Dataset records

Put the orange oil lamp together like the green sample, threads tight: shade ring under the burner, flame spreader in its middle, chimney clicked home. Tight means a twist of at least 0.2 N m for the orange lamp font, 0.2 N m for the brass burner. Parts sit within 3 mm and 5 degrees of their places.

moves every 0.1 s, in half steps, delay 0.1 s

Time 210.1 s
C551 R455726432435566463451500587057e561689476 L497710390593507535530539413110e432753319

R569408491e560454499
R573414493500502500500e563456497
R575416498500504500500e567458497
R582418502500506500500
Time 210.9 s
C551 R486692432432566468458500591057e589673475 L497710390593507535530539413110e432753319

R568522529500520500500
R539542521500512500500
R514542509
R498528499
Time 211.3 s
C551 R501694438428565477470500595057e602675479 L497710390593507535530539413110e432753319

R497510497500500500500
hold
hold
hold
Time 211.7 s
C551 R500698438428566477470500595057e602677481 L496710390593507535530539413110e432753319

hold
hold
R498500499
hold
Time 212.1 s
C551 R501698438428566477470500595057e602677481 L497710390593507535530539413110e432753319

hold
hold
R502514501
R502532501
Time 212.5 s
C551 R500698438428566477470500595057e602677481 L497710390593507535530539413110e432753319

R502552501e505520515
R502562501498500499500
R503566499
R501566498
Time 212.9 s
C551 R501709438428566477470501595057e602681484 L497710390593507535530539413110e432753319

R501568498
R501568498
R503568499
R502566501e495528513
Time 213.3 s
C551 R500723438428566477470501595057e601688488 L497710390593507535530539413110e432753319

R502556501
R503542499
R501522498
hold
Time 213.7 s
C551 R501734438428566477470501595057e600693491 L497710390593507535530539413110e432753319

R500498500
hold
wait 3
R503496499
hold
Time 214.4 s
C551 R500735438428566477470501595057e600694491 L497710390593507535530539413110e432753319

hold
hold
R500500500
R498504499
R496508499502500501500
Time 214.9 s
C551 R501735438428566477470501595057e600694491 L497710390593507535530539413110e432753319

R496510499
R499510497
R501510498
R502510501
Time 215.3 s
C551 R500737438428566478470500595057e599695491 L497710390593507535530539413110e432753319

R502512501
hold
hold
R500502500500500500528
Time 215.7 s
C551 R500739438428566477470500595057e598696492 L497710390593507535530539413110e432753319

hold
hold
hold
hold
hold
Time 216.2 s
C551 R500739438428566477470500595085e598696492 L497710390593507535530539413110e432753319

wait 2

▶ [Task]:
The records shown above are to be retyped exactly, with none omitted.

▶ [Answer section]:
Put the orange oil lamp together like the green sample, threads tight: shade ring under the burner, flame spreader in its middle, chimney clicked home. Tight means a twist of at least 0.2 N m for the orange lamp font, 0.2 N m for the brass burner. Parts sit within 3 mm and 5 degrees of their places.

moves every 0.1 s, in half steps, delay 0.1 s

Time 210.1 s
C551 R455726432435566463451500587057e561689476 L497710390593507535530539413110e432753319

R569408491e560454499
R573414493500502500500e563456497
R575416498500504500500e567458497
R582418502500506500500
Time 210.9 s
C551 R486692432432566468458500591057e589673475 L497710390593507535530539413110e432753319

R568522529500520500500
R539542521500512500500
R514542509
R498528499
Time 211.3 s
C551 R501694438428565477470500595057e602675479 L497710390593507535530539413110e432753319

R497510497500500500500
hold
hold
hold
Time 211.7 s
C551 R500698438428566477470500595057e602677481 L496710390593507535530539413110e432753319

hold
hold
R498500499
hold
Time 212.1 s
C551 R501698438428566477470500595057e602677481 L497710390593507535530539413110e432753319

hold
hold
R502514501
R502532501
Time 212.5 s
C551 R500698438428566477470500595057e602677481 L497710390593507535530539413110e432753319

R502552501e505520515
R502562501498500499500
R503566499
R501566498
Time 212.9 s
C551 R501709438428566477470501595057e602681484 L497710390593507535530539413110e432753319

R501568498
R501568498
R503568499
R502566501e495528513
Time 213.3 s
C551 R500723438428566477470501595057e601688488 L497710390593507535530539413110e432753319

R502556501
R503542499
R501522498
hold
Time 213.7 s
C551 R501734438428566477470501595057e600693491 L497710390593507535530539413110e432753319

R500498500
hold
wait 3
R503496499
hold
Time 214.4 s
C551 R500735438428566477470501595057e600694491 L497710390593507535530539413110e432753319

hold
hold
R500500500
R498504499
R496508499502500501500
Time 214.9 s
C551 R501735438428566477470501595057e600694491 L497710390593507535530539413110e432753319

R496510499
R499510497
R501510498
R502510501
Time 215.3 s
C551 R500737438428566478470500595057e599695491 L497710390593507535530539413110e432753319

R502512501
hold
hold
R500502500500500500528
Time 215.7 s
C551 R500739438428566477470500595057e598696492 L497710390593507535530539413110e432753319

hold
hold
hold
hold
hold
Time 216.2 s
C551 R500739438428566477470500595085e598696492 L497710390593507535530539413110e432753319

wait 2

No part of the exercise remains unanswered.